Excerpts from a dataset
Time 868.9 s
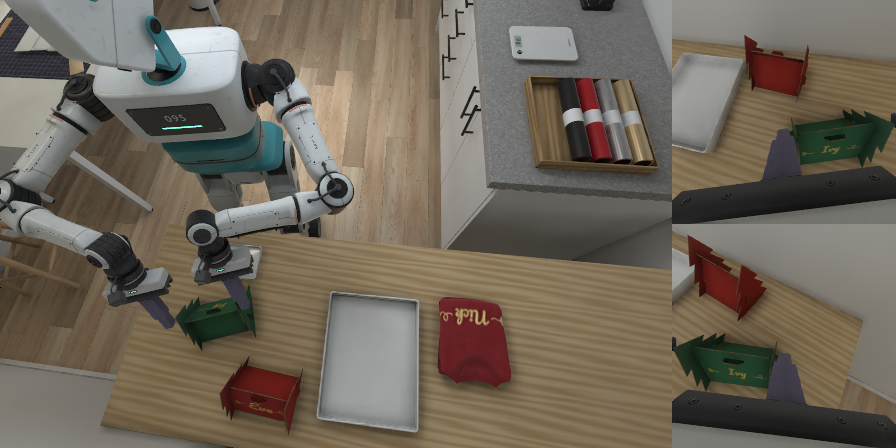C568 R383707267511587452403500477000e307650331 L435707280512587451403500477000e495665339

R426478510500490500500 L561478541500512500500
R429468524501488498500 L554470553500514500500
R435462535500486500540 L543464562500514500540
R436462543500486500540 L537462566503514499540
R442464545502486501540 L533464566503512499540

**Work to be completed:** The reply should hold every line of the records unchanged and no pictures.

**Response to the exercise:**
Time 868.9 s
C568 R383707267511587452403500477000e307650331 L435707280512587451403500477000e495665339

R426478510500490500500 L561478541500512500500
R429468524501488498500 L554470553500514500500
R435462535500486500540 L543464562500514500540
R436462543500486500540 L537462566503514499540
R442464545502486501540 L533464566503512499540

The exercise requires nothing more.